Malaria parasite densities were determined by microscopy, performed by two independent World Health Organization (WHO) certified microscopists based on WBC count of 8,000 cells/μL .
Hemoglobin was quantified by the cyanomethemoglobin (Drabkin’s) method, using BS-3000 Chemistry Analyzer (Sinnowa Medical Science and Technology Co. Ltd, Nanjing, China). Five (5) uL of EDTA blood and standards were thoroughly mixed in separate plain tubes containing 5 ml Drabkin’s solution (Sigma-Aldrich, St. Louis, USA) and allowed to incubate at room temperature for 30 minutes. Absorbances were read at 540 nm and the hemoglobin concentrations were obtained using a calibration curve. Samples were measured in duplicates, and those with standard deviations <15% were used in the data analysis.

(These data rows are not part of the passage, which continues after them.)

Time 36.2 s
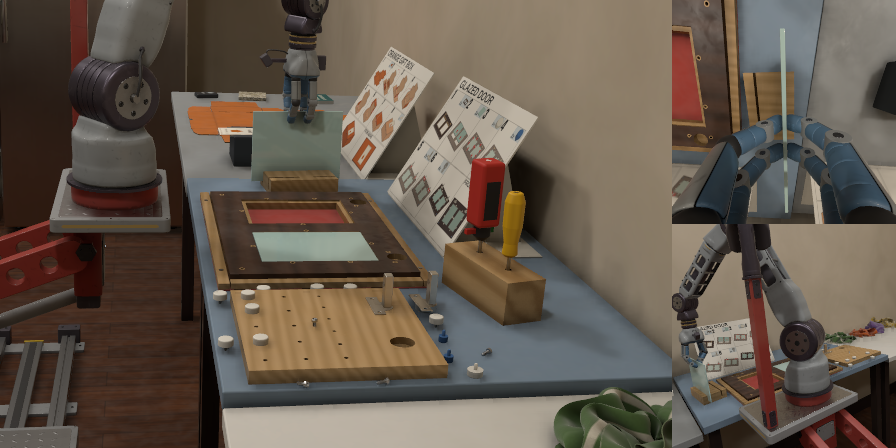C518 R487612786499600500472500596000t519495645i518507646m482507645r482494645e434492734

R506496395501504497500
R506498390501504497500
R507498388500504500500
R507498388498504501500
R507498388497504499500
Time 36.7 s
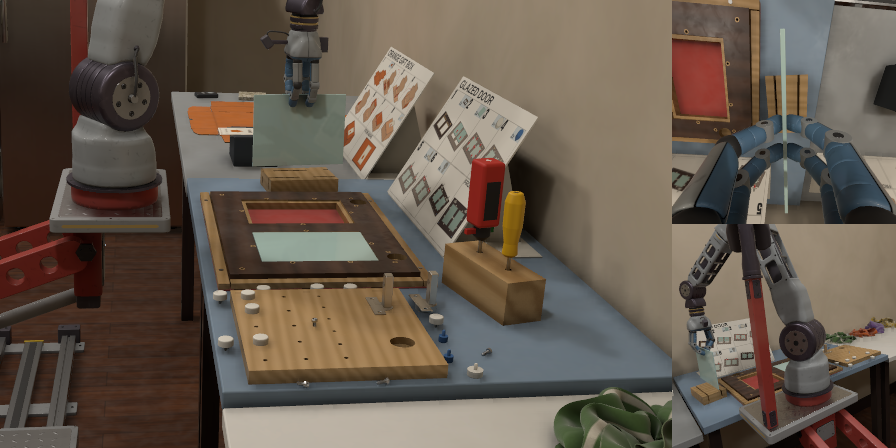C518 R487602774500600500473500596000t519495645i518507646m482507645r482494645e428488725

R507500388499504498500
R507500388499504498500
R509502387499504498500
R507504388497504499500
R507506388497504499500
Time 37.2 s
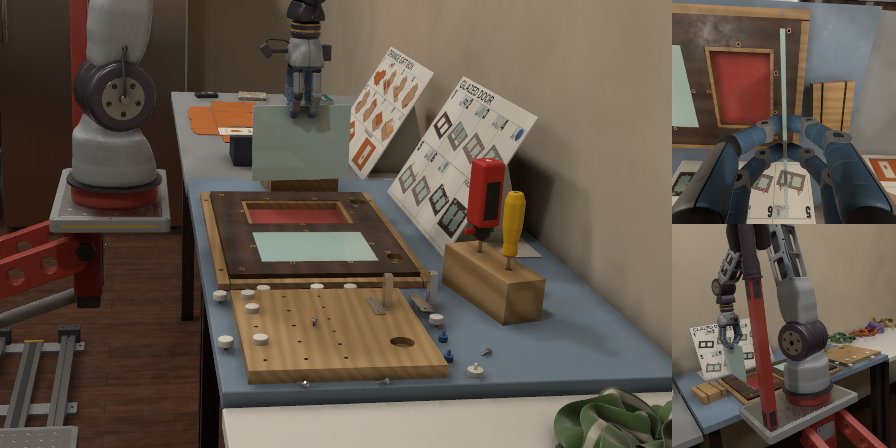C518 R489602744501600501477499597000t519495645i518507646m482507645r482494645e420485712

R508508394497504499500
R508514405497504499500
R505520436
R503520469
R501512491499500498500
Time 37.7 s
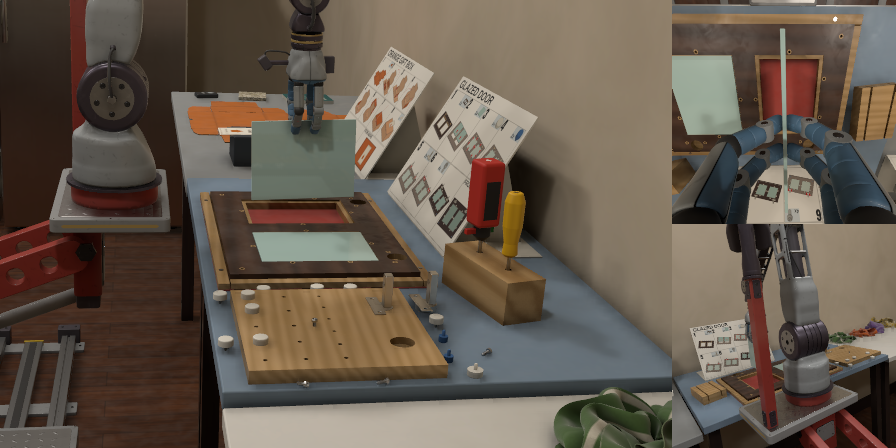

Serum levels of alanine aminotransferase (ALT), aspartate aminotransferase (AST), alkaline phosphatase (ALP) and total bilirubin (Tbil) were measured using the Selectra Pro X5 automated chemistry analyzer (Elitech Group of Companies, Puteaux, France). The instrument was calibrated and standardized daily before the measurements were obtained. Samples were quantified in duplicates and duplicate samples with <15% percentage coefficient of variation were considered.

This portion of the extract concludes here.